Edebiyat Kitapları
Acayip Türküler PDF oku indir
Acayip Türküler PDF oku indir, PDF kitap depomuzda, Nusret Kantarcı Fısher tarafından kaleme alınan Acayip Türküler isimli kitabı siz değerli okurlarımız için hazırladık. 9786256866089 dilinde ve Kitap Kağıdı ebatında basılan ayrıca TÜRKÇE sayfadan oluşan Acayip Türküler kitabı 304 olarak yayınlanmıştır. Acayip Türküler kitabını 12.03.2024 numarası ile orijinalliğini sorgulayabilirsiniz. Acayip Türküler PDF Oku.
Acayip Türküler PDF Oku
Geçmişten, yaşanmış bitmiş, dâhi büyük bir kısmı unutulmuş anıları anlamamak gerekir. Adeta bir denizdir içinde yüzdüğümüz, suyun üzerinde aynı yerde durmak istediğimizde de elimizi ayağımızı çırparken devinim devam eder.

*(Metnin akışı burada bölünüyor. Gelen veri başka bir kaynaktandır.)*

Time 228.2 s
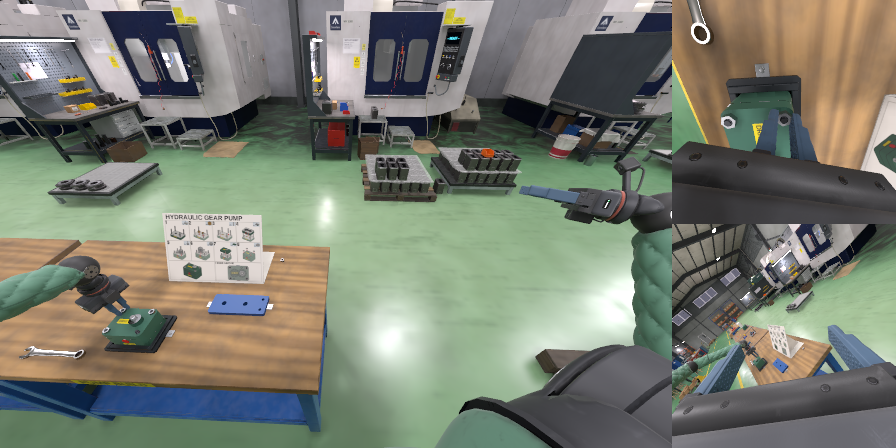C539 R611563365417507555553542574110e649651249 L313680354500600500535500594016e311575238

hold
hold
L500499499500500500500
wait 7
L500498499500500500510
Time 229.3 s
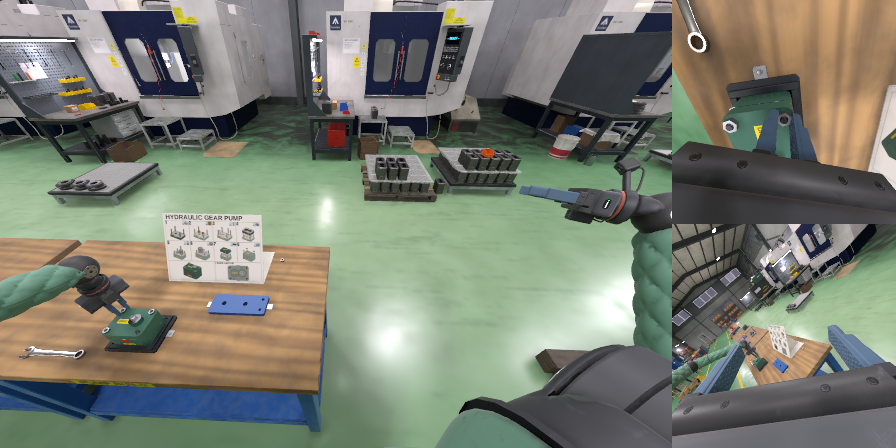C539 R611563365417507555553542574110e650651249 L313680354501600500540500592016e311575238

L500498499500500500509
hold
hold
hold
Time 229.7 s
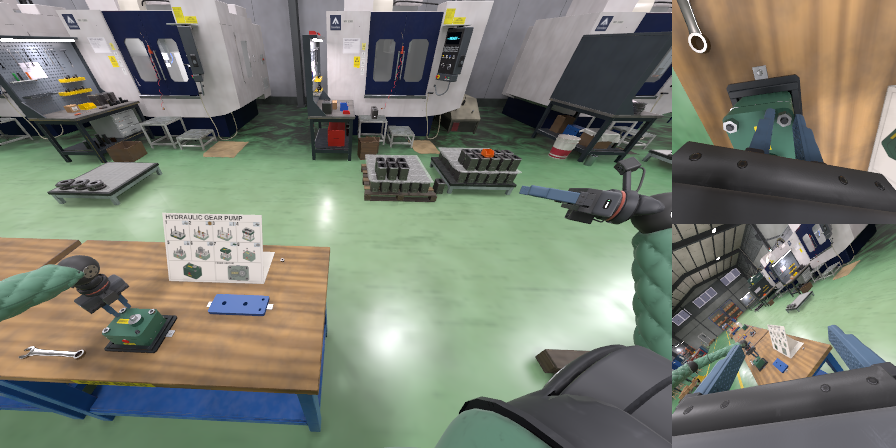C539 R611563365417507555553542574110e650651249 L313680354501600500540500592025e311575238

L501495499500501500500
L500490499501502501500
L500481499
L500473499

İşte geçmişin de böyle tekrar tekrar yeni bir hikâyeymiş zannıyla yaşanma gibi bir doğası mevcuttur. Farezya’da iki bin beş yüz yıllık bir medeniyetin taş ve mermer kalıntıları, bin dokuz yüz ellilerin sonunda asfaltı dökülmüş ana yol, seksen yıllık zeytin ağaçları, Kurtuluş Savaşı Kahramanları Heykeli bizim için o kentin sarih tarihini anlatıyordu.

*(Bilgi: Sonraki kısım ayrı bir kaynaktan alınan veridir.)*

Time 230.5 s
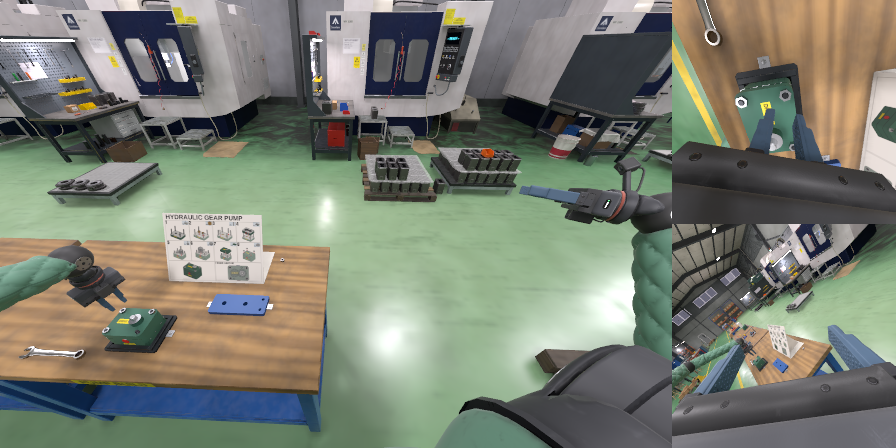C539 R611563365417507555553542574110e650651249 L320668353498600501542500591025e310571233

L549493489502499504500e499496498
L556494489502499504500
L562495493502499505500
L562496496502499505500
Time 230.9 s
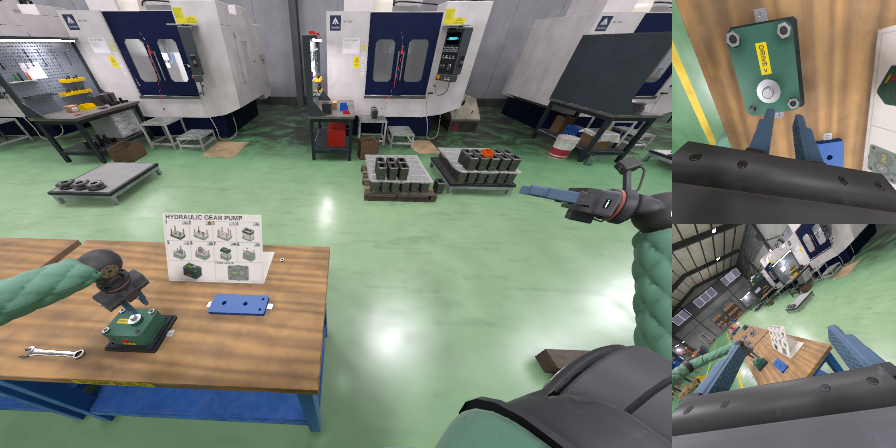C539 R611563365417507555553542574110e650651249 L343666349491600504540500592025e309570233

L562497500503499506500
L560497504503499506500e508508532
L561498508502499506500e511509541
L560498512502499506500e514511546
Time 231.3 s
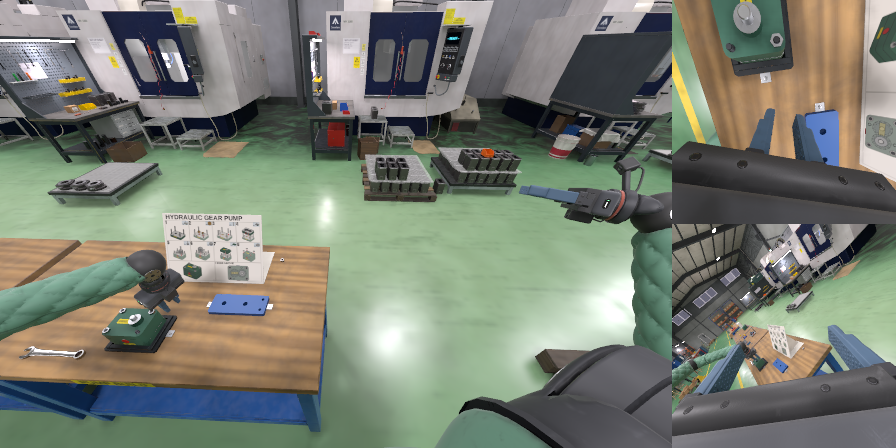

Bir de bizim yine bildiğimiz, ama hatırlayamadığımız, hâlâ içinde yaşadığımız, görünmeyen geçmiş, tıpkı fotoğrafını çekmişçesine varlıklarından emin olduğumuz, fakat hiçbir zaman içine giremeyeceğimiz yer kabuğunun altındaki tabakaların gerçeklikleri gibi tartışılmaz, görünmeyen katmanlarda varlığını sürdürüyordu.

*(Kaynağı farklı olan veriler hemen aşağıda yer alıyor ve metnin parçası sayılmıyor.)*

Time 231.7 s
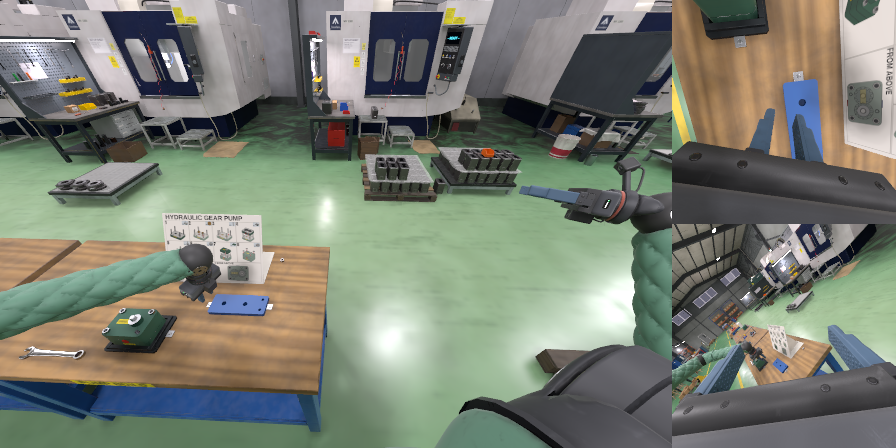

Bizler, aşağı yukarı hareket eden dalgalar gibi tekrar tekrar karşımıza çıkan geçmişimizle çarpışıp dururken, bazılarımız, tüm eski hesaplar kapanmadıkça yeni bir hikâyeye başlayamıyordu.
İşte geçmişin de böyle tekrar tekrar yeni bir hikâyeymiş zannıyla yaşanma gibi bir doğası mevcuttur. Farezya’da iki bin beş yüz yıllık bir medeniyetin taş ve mermer kalıntıları, bin dokuz yüz ellilerin sonunda asfaltı dökülmüş ana yol, seksen yıllık zeytin ağaçları, Kurtuluş Savaşı Kahramanları Heykeli bizim için o kentin sarih tarihini anlatıyordu.
Bir de bizim yine bildiğimiz, ama hatırlayamadığımız, hâlâ içinde yaşadığımız, görünmeyen geçmiş, tıpkı fotoğrafını çekmişçesine varlıklarından emin olduğumuz, fakat hiçbir zaman içine giremeyeceğimiz yer kabuğunun altındaki tabakaların gerçeklikleri gibi tartışılmaz, görünmeyen katmanlarda varlığını sürdürüyordu.
Bizler, aşağı yukarı hareket eden dalgalar gibi tekrar tekrar karşımıza çıkan geçmişimizle çarpışıp dururken, bazılarımız, tüm eski hesaplar kapanmadıkça yeni bir hikâyeye başlayamıyordu.